News

CompGen Team Builds Ancestral Trees to Determine Disease-Causing Genetic Variants

Twitter

Many of our most widespread diseases, such as diabetes, cancer, cardiovascular disease, and mental illness, are associated with variants in our genes. How do these variants in our genomes carry across generations, and how do they ultimately affect our health? University of Illinois researchers are trying to unlock the mystery.

Derek Wildman, a CompGen researcher and professor of molecular and integrative physiology

Derek Wildman, a CompGen researcher and professor of molecular and integrative physiology

Parsing out ancestry-related genomic variations requires some data crunching. To put it in perspective, within each human genome, there are 46 chromosomes, and a single chromosome can have 6.5 million variants. Variants can be passed down from generation to generation, creating a map of ancestral genomic history. Each of those variants may play a unique role in our health.

Using novel algorithms, researchers from CompGen, a collaborative computational genomics initiative between the Coordinated Science Laboratory and the Carl R. Woese Institute for Genomic Biology (IGB), are employing the supercomputing power of NCSA’s Blue Waters to scan 2,500 genomes to determine how variants transfer through ancestral ties.

Armed with this information, they can start to understand how our ancestry makes us either susceptible or resilient to diseases.

“How our genomic variants are partitioned across geographic and ethnic diversity is really important, both for understanding human evolutionary history and patterns of migration and globalization, but also very important for understanding health and disease, which is our major focus,” said Derek Wildman, a CompGen researcher and professor of molecular and integrative physiology.

Wildman, who is working with Don Armstrong, a research scientist at IGB, and Monica Uddin, an associate professor of psychology at Illinois, says past research examining ancestry and disease have relied upon self-reported ethnicity, a limiting factor.

This ancestral tree depicts the clustering of nearly 6.5 million chromosome 1 variants, gathered from analyzing 2,504 genomes.

This ancestral tree depicts the clustering of nearly 6.5 million chromosome 1 variants, gathered from analyzing 2,504 genomes.

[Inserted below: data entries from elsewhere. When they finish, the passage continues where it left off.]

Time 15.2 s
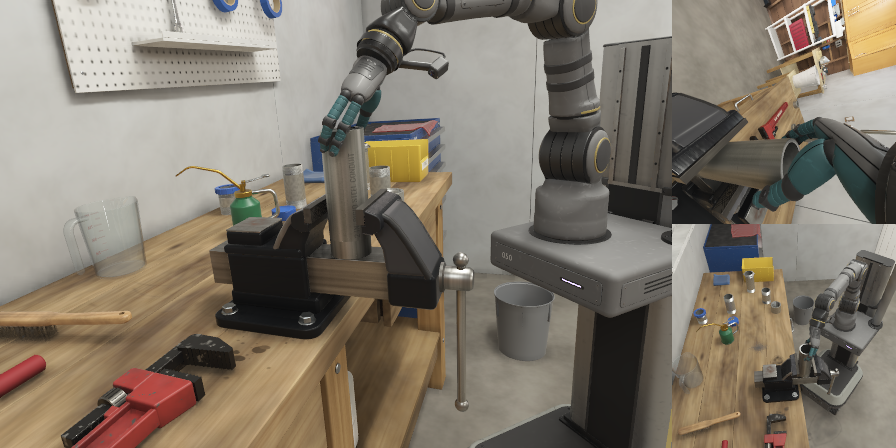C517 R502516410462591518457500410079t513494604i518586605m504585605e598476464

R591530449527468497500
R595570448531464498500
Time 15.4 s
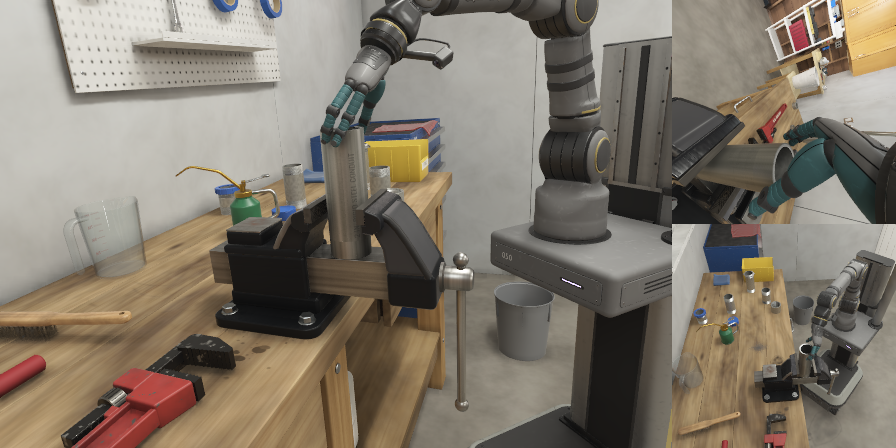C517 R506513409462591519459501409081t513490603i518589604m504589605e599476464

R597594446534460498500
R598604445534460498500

“A lot of disease research has based ethnic categorizations along self-reported ethnicity, but genetic variation is more subtle and complex than socially constructed categories such as race,” said Wildman. “We’re all mixed to varying degrees with different histories, and that complexity, which we can determine using Blue Waters, likely plays a role in our health and disease.”

When looking at what can causes disease, it is additionally important to disambiguate between genetic and external factors of particular ethnic groups. Wildman, for example, has found that in terms of pregnancy, African Americans are at a greater risk for pre-term birth than white Americans. The reason for this is something this team is still investigating.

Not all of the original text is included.